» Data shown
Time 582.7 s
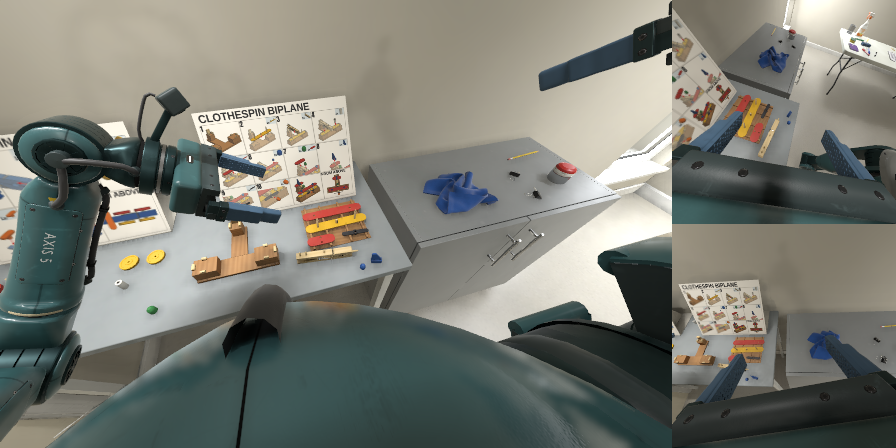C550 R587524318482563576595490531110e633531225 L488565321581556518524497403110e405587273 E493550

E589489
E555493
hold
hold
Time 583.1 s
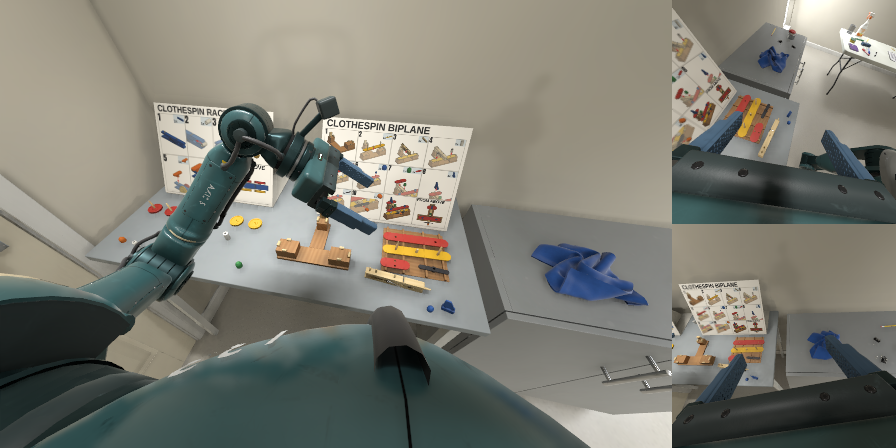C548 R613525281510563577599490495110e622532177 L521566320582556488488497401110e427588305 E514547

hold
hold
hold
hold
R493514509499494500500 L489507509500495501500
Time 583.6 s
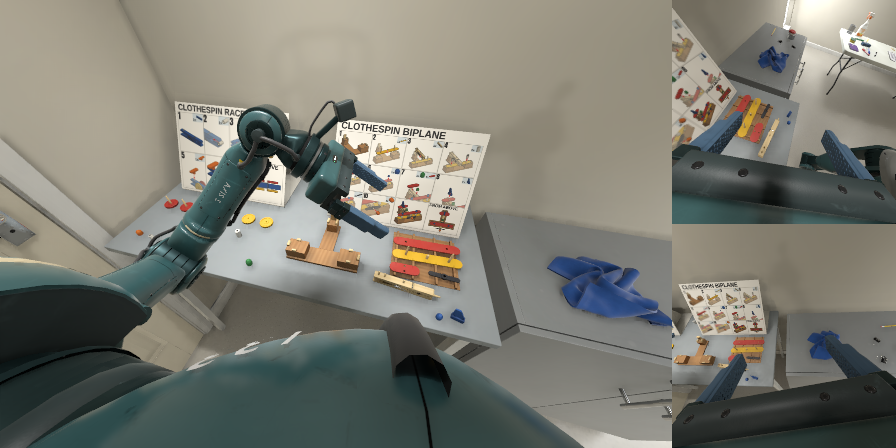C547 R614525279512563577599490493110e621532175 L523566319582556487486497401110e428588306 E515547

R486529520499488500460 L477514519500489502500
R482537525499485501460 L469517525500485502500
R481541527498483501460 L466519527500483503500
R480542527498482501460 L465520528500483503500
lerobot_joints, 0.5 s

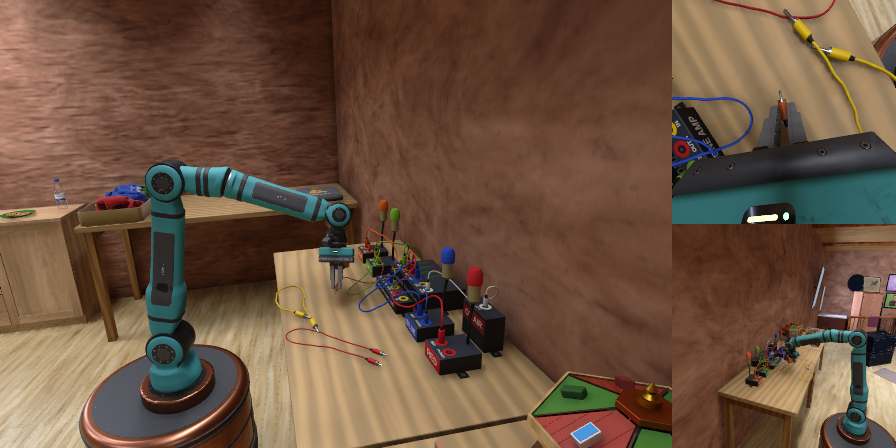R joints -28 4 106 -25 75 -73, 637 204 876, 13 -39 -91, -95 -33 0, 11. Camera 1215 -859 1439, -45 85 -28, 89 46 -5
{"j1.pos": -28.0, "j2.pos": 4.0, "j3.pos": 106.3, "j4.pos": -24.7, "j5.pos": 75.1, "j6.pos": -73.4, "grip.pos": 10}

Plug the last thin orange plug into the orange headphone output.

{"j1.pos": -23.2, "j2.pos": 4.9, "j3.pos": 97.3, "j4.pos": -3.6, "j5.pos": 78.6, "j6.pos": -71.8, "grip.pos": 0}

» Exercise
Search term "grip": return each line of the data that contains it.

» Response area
{"j1.pos": -28.0, "j2.pos": 4.0, "j3.pos": 106.3, "j4.pos": -24.7, "j5.pos": 75.1, "j6.pos": -73.4, "grip.pos": 10}
{"j1.pos": -23.2, "j2.pos": 4.9, "j3.pos": 97.3, "j4.pos": -3.6, "j5.pos": 78.6, "j6.pos": -71.8, "grip.pos": 0}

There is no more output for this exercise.